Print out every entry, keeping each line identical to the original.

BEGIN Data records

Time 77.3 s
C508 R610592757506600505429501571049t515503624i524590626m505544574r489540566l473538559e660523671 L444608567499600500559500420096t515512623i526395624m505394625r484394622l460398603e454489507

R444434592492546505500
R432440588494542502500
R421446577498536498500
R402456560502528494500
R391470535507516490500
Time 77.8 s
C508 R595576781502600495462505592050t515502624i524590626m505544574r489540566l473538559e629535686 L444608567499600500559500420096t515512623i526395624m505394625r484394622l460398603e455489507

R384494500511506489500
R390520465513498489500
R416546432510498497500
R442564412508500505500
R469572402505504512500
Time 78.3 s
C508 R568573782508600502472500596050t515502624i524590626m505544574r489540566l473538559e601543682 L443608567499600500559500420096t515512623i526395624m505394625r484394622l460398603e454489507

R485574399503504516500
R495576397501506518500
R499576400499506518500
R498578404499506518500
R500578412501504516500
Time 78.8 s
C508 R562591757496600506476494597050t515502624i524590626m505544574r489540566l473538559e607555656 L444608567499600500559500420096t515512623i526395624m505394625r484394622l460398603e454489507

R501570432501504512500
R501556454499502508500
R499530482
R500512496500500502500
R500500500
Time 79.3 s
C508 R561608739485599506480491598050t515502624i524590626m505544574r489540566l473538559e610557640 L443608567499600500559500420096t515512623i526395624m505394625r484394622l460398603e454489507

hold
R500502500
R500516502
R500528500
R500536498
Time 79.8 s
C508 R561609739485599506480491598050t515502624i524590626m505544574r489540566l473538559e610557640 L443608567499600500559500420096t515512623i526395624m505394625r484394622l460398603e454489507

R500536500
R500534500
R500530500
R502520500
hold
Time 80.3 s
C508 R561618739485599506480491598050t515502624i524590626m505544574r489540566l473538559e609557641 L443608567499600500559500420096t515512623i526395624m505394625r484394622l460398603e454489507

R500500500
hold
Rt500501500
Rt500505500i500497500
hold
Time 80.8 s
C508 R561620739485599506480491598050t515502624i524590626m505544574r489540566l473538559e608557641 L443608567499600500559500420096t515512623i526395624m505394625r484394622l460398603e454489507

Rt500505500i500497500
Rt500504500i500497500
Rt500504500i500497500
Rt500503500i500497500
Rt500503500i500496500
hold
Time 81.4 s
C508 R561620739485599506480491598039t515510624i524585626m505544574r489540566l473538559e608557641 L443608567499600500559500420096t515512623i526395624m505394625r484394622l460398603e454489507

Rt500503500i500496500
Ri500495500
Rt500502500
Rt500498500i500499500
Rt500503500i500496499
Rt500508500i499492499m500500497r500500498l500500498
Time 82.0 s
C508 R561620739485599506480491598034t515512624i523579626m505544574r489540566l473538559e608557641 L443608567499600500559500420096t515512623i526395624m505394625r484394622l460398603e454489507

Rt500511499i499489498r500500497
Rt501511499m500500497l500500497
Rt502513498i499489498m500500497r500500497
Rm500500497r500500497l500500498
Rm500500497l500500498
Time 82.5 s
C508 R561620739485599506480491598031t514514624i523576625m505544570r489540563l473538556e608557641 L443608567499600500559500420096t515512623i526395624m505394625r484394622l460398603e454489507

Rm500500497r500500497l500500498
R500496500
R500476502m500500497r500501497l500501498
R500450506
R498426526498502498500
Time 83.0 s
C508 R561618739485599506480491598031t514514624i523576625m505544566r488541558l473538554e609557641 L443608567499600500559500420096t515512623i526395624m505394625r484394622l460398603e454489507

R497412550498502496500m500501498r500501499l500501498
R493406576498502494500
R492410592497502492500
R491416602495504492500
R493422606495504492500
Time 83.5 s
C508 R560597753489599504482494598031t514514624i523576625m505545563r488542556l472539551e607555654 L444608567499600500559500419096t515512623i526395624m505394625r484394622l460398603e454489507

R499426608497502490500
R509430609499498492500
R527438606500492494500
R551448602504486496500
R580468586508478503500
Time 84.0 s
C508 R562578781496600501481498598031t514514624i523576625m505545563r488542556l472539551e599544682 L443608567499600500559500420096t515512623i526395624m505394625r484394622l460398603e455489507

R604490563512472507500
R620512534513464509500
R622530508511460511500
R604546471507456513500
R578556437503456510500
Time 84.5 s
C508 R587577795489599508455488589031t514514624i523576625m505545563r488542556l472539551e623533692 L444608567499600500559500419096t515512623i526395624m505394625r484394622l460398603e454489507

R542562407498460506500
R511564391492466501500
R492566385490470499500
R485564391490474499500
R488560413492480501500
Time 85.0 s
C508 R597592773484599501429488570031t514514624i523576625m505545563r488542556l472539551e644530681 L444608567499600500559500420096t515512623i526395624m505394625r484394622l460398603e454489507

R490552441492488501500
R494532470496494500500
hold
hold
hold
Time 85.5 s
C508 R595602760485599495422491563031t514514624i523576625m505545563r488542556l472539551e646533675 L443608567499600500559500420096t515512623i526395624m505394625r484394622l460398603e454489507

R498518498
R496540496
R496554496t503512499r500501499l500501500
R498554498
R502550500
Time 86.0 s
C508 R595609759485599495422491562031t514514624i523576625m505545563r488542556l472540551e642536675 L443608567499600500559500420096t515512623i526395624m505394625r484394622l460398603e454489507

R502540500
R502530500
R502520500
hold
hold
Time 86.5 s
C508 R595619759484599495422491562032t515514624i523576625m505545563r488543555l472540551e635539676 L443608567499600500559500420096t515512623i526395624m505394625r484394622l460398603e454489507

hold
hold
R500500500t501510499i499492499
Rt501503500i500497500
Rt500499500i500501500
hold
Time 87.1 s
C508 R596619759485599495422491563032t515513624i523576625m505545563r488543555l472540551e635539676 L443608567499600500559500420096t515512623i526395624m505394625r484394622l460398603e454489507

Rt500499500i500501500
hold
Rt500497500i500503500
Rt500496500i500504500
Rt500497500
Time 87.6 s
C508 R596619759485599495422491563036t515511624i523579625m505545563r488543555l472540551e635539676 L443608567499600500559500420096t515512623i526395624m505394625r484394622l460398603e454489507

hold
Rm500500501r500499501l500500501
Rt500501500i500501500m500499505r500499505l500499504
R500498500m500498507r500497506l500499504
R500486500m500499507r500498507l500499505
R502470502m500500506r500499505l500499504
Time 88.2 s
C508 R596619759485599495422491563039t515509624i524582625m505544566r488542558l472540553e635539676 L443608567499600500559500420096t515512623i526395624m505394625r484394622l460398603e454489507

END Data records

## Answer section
Time 77.3 s
C508 R610592757506600505429501571049t515503624i524590626m505544574r489540566l473538559e660523671 L444608567499600500559500420096t515512623i526395624m505394625r484394622l460398603e454489507

R444434592492546505500
R432440588494542502500
R421446577498536498500
R402456560502528494500
R391470535507516490500
Time 77.8 s
C508 R595576781502600495462505592050t515502624i524590626m505544574r489540566l473538559e629535686 L444608567499600500559500420096t515512623i526395624m505394625r484394622l460398603e455489507

R384494500511506489500
R390520465513498489500
R416546432510498497500
R442564412508500505500
R469572402505504512500
Time 78.3 s
C508 R568573782508600502472500596050t515502624i524590626m505544574r489540566l473538559e601543682 L443608567499600500559500420096t515512623i526395624m505394625r484394622l460398603e454489507

R485574399503504516500
R495576397501506518500
R499576400499506518500
R498578404499506518500
R500578412501504516500
Time 78.8 s
C508 R562591757496600506476494597050t515502624i524590626m505544574r489540566l473538559e607555656 L444608567499600500559500420096t515512623i526395624m505394625r484394622l460398603e454489507

R501570432501504512500
R501556454499502508500
R499530482
R500512496500500502500
R500500500
Time 79.3 s
C508 R561608739485599506480491598050t515502624i524590626m505544574r489540566l473538559e610557640 L443608567499600500559500420096t515512623i526395624m505394625r484394622l460398603e454489507

hold
R500502500
R500516502
R500528500
R500536498
Time 79.8 s
C508 R561609739485599506480491598050t515502624i524590626m505544574r489540566l473538559e610557640 L443608567499600500559500420096t515512623i526395624m505394625r484394622l460398603e454489507

R500536500
R500534500
R500530500
R502520500
hold
Time 80.3 s
C508 R561618739485599506480491598050t515502624i524590626m505544574r489540566l473538559e609557641 L443608567499600500559500420096t515512623i526395624m505394625r484394622l460398603e454489507

R500500500
hold
Rt500501500
Rt500505500i500497500
hold
Time 80.8 s
C508 R561620739485599506480491598050t515502624i524590626m505544574r489540566l473538559e608557641 L443608567499600500559500420096t515512623i526395624m505394625r484394622l460398603e454489507

Rt500505500i500497500
Rt500504500i500497500
Rt500504500i500497500
Rt500503500i500497500
Rt500503500i500496500
hold
Time 81.4 s
C508 R561620739485599506480491598039t515510624i524585626m505544574r489540566l473538559e608557641 L443608567499600500559500420096t515512623i526395624m505394625r484394622l460398603e454489507

Rt500503500i500496500
Ri500495500
Rt500502500
Rt500498500i500499500
Rt500503500i500496499
Rt500508500i499492499m500500497r500500498l500500498
Time 82.0 s
C508 R561620739485599506480491598034t515512624i523579626m505544574r489540566l473538559e608557641 L443608567499600500559500420096t515512623i526395624m505394625r484394622l460398603e454489507

Rt500511499i499489498r500500497
Rt501511499m500500497l500500497
Rt502513498i499489498m500500497r500500497
Rm500500497r500500497l500500498
Rm500500497l500500498
Time 82.5 s
C508 R561620739485599506480491598031t514514624i523576625m505544570r489540563l473538556e608557641 L443608567499600500559500420096t515512623i526395624m505394625r484394622l460398603e454489507

Rm500500497r500500497l500500498
R500496500
R500476502m500500497r500501497l500501498
R500450506
R498426526498502498500
Time 83.0 s
C508 R561618739485599506480491598031t514514624i523576625m505544566r488541558l473538554e609557641 L443608567499600500559500420096t515512623i526395624m505394625r484394622l460398603e454489507

R497412550498502496500m500501498r500501499l500501498
R493406576498502494500
R492410592497502492500
R491416602495504492500
R493422606495504492500
Time 83.5 s
C508 R560597753489599504482494598031t514514624i523576625m505545563r488542556l472539551e607555654 L444608567499600500559500419096t515512623i526395624m505394625r484394622l460398603e454489507

R499426608497502490500
R509430609499498492500
R527438606500492494500
R551448602504486496500
R580468586508478503500
Time 84.0 s
C508 R562578781496600501481498598031t514514624i523576625m505545563r488542556l472539551e599544682 L443608567499600500559500420096t515512623i526395624m505394625r484394622l460398603e455489507

R604490563512472507500
R620512534513464509500
R622530508511460511500
R604546471507456513500
R578556437503456510500
Time 84.5 s
C508 R587577795489599508455488589031t514514624i523576625m505545563r488542556l472539551e623533692 L444608567499600500559500419096t515512623i526395624m505394625r484394622l460398603e454489507

R542562407498460506500
R511564391492466501500
R492566385490470499500
R485564391490474499500
R488560413492480501500
Time 85.0 s
C508 R597592773484599501429488570031t514514624i523576625m505545563r488542556l472539551e644530681 L444608567499600500559500420096t515512623i526395624m505394625r484394622l460398603e454489507

R490552441492488501500
R494532470496494500500
hold
hold
hold
Time 85.5 s
C508 R595602760485599495422491563031t514514624i523576625m505545563r488542556l472539551e646533675 L443608567499600500559500420096t515512623i526395624m505394625r484394622l460398603e454489507

R498518498
R496540496
R496554496t503512499r500501499l500501500
R498554498
R502550500
Time 86.0 s
C508 R595609759485599495422491562031t514514624i523576625m505545563r488542556l472540551e642536675 L443608567499600500559500420096t515512623i526395624m505394625r484394622l460398603e454489507

R502540500
R502530500
R502520500
hold
hold
Time 86.5 s
C508 R595619759484599495422491562032t515514624i523576625m505545563r488543555l472540551e635539676 L443608567499600500559500420096t515512623i526395624m505394625r484394622l460398603e454489507

hold
hold
R500500500t501510499i499492499
Rt501503500i500497500
Rt500499500i500501500
hold
Time 87.1 s
C508 R596619759485599495422491563032t515513624i523576625m505545563r488543555l472540551e635539676 L443608567499600500559500420096t515512623i526395624m505394625r484394622l460398603e454489507

Rt500499500i500501500
hold
Rt500497500i500503500
Rt500496500i500504500
Rt500497500
Time 87.6 s
C508 R596619759485599495422491563036t515511624i523579625m505545563r488543555l472540551e635539676 L443608567499600500559500420096t515512623i526395624m505394625r484394622l460398603e454489507

hold
Rm500500501r500499501l500500501
Rt500501500i500501500m500499505r500499505l500499504
R500498500m500498507r500497506l500499504
R500486500m500499507r500498507l500499505
R502470502m500500506r500499505l500499504
Time 88.2 s
C508 R596619759485599495422491563039t515509624i524582625m505544566r488542558l472540553e635539676 L443608567499600500559500420096t515512623i526395624m505394625r484394622l460398603e454489507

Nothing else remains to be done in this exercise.